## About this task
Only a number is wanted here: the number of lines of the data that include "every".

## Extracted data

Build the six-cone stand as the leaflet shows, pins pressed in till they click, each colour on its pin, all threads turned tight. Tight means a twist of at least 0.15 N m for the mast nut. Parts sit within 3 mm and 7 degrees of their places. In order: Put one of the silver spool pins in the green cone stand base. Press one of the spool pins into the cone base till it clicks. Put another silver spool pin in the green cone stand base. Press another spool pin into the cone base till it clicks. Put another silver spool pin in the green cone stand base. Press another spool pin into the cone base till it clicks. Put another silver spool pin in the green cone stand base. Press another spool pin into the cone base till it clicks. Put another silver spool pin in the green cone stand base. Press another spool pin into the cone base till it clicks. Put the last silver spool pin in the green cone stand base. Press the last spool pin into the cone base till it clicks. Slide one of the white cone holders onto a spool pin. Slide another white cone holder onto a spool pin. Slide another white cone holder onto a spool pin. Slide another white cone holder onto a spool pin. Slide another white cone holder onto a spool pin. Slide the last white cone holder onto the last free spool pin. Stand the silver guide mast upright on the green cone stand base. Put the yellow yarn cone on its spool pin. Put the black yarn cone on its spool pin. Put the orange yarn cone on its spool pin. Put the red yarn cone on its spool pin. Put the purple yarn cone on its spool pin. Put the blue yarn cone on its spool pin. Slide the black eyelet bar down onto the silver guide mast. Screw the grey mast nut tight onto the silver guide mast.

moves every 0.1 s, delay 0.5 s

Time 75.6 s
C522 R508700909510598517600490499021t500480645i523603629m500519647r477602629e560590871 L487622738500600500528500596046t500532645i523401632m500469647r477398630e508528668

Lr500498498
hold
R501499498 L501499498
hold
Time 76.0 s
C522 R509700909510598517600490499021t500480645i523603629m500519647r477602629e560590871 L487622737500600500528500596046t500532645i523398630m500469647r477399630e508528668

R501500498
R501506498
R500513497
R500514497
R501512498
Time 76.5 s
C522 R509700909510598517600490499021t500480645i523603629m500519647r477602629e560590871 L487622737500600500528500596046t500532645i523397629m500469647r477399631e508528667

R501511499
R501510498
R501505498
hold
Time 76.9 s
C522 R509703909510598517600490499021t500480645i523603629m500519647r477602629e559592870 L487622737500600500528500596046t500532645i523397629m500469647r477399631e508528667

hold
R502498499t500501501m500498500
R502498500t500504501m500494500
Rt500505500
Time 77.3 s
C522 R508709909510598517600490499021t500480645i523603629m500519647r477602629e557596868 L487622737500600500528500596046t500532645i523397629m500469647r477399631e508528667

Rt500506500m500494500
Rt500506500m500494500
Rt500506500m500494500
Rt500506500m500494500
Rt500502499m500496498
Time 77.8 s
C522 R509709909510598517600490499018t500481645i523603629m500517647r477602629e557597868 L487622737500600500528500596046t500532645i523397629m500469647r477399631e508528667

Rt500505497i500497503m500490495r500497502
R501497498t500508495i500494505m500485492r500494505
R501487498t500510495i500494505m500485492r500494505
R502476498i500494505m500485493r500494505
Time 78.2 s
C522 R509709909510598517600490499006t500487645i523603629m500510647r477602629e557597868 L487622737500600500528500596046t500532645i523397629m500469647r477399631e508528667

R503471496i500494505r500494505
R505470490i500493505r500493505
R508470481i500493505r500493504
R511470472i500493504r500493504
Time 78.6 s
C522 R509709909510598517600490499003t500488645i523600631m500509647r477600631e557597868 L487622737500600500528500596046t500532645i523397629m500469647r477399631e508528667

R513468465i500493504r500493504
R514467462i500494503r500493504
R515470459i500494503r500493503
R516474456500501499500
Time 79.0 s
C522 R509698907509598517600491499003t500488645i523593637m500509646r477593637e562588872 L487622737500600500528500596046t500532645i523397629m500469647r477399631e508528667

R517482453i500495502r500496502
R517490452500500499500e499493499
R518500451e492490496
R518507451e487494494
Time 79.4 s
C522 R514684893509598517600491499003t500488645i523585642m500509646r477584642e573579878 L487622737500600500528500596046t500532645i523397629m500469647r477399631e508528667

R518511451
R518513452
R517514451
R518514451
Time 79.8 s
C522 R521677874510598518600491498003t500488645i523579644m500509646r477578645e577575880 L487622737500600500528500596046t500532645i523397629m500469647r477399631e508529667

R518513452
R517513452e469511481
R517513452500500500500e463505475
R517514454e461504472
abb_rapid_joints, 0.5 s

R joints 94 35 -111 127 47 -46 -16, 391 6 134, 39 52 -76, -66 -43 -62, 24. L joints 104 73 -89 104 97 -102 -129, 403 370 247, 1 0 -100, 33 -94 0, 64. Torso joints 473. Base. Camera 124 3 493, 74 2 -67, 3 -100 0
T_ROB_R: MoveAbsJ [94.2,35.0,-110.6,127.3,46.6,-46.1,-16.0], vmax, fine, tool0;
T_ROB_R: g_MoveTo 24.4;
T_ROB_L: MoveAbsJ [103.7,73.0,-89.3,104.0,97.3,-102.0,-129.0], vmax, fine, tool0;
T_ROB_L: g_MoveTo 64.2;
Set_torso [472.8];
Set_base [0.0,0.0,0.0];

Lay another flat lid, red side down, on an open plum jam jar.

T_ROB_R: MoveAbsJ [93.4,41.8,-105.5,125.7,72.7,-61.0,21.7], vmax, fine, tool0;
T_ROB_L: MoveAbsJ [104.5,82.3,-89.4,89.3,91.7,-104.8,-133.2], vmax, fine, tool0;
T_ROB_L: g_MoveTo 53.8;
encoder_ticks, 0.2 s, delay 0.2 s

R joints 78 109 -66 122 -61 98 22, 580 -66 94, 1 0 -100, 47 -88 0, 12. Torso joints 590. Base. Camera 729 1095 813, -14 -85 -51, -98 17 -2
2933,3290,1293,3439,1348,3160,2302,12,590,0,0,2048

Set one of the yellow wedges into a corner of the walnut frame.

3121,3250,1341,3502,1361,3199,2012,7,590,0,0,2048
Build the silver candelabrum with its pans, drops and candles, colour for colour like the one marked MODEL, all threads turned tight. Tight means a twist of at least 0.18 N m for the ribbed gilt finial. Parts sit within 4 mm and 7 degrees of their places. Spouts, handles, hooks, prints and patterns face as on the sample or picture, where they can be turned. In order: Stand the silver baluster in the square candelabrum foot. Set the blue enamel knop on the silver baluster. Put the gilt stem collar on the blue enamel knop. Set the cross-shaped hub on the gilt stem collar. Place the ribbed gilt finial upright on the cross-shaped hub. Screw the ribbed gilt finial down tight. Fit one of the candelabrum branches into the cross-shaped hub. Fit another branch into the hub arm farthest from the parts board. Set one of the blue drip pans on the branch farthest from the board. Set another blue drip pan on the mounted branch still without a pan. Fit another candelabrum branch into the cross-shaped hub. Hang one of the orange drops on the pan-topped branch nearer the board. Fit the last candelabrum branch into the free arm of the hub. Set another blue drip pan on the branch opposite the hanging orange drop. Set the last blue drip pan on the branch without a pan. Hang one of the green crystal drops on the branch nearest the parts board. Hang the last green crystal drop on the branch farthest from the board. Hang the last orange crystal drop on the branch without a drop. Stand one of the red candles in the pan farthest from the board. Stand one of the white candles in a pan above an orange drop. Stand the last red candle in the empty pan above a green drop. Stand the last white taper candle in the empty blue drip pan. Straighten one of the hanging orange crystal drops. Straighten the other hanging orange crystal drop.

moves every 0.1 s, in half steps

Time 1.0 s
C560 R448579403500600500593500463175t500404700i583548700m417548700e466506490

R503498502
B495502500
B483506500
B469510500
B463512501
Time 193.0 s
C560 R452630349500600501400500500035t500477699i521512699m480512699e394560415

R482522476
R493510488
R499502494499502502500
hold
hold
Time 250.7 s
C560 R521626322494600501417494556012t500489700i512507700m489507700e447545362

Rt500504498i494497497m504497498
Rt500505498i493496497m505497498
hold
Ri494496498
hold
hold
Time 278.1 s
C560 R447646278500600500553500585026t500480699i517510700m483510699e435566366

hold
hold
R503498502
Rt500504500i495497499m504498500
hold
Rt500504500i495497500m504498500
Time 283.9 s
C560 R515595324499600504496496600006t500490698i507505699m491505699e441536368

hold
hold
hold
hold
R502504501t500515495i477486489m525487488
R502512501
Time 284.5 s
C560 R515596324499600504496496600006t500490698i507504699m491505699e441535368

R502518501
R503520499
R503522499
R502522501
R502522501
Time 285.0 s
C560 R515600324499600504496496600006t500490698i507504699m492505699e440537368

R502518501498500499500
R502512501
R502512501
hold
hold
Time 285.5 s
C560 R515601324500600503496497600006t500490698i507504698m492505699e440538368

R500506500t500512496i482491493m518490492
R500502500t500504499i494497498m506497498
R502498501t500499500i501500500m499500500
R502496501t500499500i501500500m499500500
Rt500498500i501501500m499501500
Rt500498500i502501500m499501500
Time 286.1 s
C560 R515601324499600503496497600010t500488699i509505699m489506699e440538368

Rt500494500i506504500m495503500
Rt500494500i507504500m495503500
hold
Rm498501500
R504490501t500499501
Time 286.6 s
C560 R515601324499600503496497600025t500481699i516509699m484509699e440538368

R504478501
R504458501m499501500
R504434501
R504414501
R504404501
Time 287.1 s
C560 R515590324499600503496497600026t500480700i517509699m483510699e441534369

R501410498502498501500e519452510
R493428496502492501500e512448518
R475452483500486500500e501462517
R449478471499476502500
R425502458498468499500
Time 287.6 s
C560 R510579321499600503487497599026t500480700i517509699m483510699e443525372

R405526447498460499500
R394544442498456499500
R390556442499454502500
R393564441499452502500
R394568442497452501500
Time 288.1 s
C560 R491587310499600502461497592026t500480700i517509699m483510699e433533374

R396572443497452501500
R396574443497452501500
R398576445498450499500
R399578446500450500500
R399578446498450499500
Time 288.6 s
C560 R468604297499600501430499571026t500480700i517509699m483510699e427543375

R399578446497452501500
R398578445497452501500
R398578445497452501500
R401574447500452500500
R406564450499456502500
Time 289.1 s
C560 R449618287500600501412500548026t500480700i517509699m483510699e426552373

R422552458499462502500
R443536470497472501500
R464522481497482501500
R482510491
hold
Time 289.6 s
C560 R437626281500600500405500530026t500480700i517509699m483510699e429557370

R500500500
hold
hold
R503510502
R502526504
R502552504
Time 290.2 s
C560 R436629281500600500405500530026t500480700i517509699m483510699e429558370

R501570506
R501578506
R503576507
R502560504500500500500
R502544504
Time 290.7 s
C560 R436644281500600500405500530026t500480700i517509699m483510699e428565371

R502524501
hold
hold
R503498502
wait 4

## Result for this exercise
2